“I don’t think I want my play kitchen anymore,” my daughter announced while we spring-cleaned the basement the other day.

I had to leave the room to collect my thoughts. (And weep quietly in the bathroom.)

I may be walking around with a smile on my face this week, but I cry a little inside every time I think of that moment. Not just because of the dreary weather (well, maybe) or my erratic hormones (well, that too), but because I’m realizing that my little girl isn’t so little anymore.

She couldn’t mean the plastic gourmet play kitchen that she used to “slave over” when she was a toddler? The one with a “working” stovetop, beeping microwave, faux hardwood floor and other cute mini-gourmet-culinary accessories?

It couldn’t be.

I still want to play in that kitchen.

How could she NOT want to play in it anymore?

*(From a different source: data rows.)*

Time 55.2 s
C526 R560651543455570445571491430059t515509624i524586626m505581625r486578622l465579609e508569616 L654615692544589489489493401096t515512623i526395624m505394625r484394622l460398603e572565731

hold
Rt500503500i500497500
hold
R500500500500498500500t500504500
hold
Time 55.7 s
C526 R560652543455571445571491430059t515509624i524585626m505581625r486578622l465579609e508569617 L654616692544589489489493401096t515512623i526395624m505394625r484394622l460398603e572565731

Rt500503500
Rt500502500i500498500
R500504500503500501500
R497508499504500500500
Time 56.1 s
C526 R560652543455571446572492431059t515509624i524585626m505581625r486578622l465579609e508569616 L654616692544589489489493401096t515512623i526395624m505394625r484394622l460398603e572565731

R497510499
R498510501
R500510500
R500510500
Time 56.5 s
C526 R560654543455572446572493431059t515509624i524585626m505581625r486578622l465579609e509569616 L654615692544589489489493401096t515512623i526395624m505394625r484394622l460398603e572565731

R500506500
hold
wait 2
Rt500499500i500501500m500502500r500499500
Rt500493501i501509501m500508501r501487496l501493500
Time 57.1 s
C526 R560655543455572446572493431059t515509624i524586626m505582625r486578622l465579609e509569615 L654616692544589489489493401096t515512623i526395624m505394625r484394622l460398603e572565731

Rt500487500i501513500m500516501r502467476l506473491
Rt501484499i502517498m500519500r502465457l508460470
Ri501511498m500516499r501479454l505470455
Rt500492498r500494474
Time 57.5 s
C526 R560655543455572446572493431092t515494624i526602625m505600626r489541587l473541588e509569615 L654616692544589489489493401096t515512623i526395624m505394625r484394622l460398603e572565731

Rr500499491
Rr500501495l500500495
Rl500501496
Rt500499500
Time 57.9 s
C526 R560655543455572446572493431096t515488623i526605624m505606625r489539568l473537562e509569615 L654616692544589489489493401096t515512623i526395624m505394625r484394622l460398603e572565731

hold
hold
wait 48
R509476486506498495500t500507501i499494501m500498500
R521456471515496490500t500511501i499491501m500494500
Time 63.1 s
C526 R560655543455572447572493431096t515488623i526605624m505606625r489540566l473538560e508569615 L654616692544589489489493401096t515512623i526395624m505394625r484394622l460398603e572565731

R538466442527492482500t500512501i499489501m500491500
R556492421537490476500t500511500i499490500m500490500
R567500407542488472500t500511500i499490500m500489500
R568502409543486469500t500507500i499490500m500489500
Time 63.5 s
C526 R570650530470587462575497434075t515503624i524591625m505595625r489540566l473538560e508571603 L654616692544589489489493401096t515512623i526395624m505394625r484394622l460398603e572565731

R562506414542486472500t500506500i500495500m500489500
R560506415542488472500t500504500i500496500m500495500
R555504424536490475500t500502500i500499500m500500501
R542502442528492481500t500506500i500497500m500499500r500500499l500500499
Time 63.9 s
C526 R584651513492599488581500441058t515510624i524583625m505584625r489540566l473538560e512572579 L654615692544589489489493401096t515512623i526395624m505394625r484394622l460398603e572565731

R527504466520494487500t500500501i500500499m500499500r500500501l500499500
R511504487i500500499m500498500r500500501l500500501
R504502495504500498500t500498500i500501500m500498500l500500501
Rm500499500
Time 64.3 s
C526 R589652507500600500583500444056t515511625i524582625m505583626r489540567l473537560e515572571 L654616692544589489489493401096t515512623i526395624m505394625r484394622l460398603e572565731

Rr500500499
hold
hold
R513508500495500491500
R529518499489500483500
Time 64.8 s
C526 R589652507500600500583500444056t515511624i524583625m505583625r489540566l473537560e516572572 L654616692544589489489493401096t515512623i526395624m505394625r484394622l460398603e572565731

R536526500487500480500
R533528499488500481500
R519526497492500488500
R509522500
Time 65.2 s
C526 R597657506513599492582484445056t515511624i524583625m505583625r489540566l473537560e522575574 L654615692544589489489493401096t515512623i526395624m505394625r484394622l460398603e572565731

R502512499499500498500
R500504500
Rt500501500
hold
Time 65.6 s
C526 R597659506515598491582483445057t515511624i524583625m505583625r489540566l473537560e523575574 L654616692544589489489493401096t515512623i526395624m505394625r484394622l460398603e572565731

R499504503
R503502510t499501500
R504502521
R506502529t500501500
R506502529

The fact that this mini-kitchen is nicer than any kitchen I’ve ever owned is beyond the point. Or the fact that if I sketched a Randy-to-the-Rescue blue print of my dream kitchen, you’d pretty much see THIS KITCHEN.. in white. And the fact that I’ve actually pretended to make bacon and eggs on the stovetop that makes an unbelievably cool boiling noise and brew a pot of coffee in the pretend coffee maker that actually sounds like a real coffee maker is also beyond the point.

What kills me… is that my daughter getting rid of this play kitchen symbolizes the beginning of a new phase.

The pre-tween years.

I realize my baby is growing up. But she’s 9.

Can’t she hold onto it a little longer?

My best friend and I played house…until we were WAY too old to play house.

We actually turned her mom’s garage into an imaginary world – we transformed half of it into an apartment and the other into a school. We were like Janet and Chrissie Snow without Jack, but we were teachers in Clear Lake City. We would play school for hours and then go back to our “apartment” while listening to the Go Go’s and Foreigner. And, yes, our older siblings and their friends totally made fun of us for playing pretend straight through fifth grade. They still do, to this day.

But we couldn’t help it. We were kids. And it was fun.

It’s not that I don’t want my daughter to grow up. I want her to grow up and be everything she wants to be in life.

I just want the growing up part to slow down a little.

I should be thankful that she still likes to play dress up. She still plays with her American Girl Dolls. (I no longer have to take care of them while she’s at school.) But she doesn’t want the kitchen anymore.

What if we remodeled it? Maybe THAT would change her mind? Re-vamping the cabinets and re-finishing the faux hardwoods?